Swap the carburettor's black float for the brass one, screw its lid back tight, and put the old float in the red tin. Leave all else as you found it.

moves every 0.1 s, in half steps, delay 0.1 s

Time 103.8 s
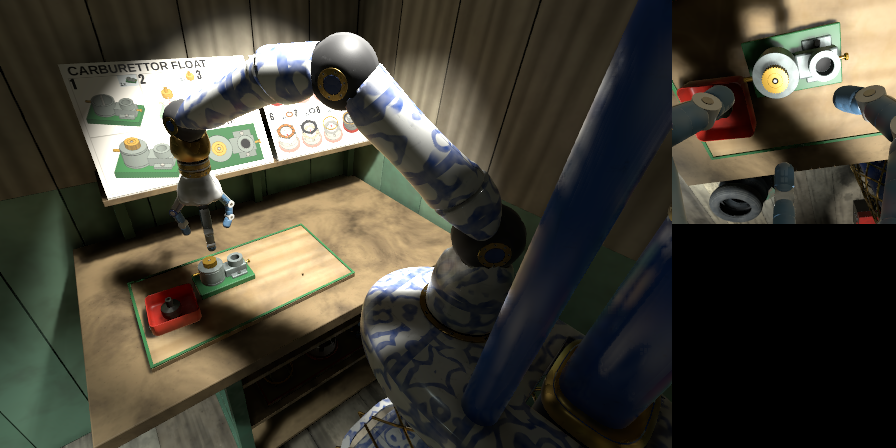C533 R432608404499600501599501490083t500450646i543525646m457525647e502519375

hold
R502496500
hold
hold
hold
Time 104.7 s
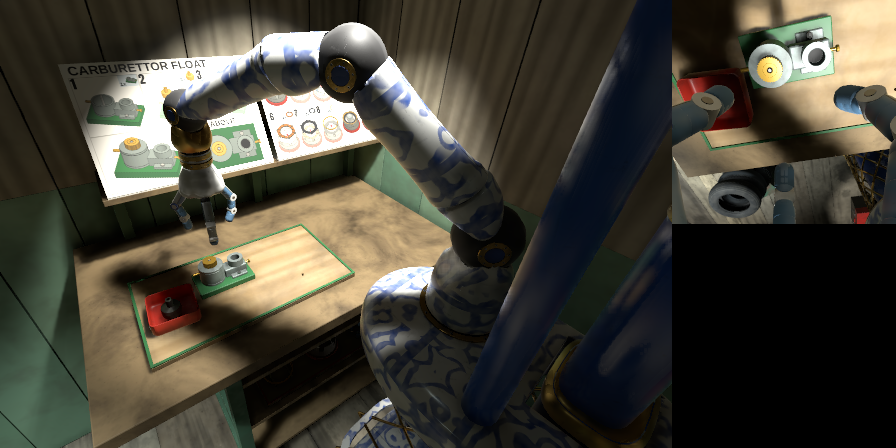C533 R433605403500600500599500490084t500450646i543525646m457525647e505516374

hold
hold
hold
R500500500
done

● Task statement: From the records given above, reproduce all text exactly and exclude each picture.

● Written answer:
Swap the carburettor's black float for the brass one, screw its lid back tight, and put the old float in the red tin. Leave all else as you found it.

moves every 0.1 s, in half steps, delay 0.1 s

Time 103.8 s
C533 R432608404499600501599501490083t500450646i543525646m457525647e502519375

hold
R502496500
hold
hold
hold
Time 104.7 s
C533 R433605403500600500599500490084t500450646i543525646m457525647e505516374

hold
hold
hold
R500500500
done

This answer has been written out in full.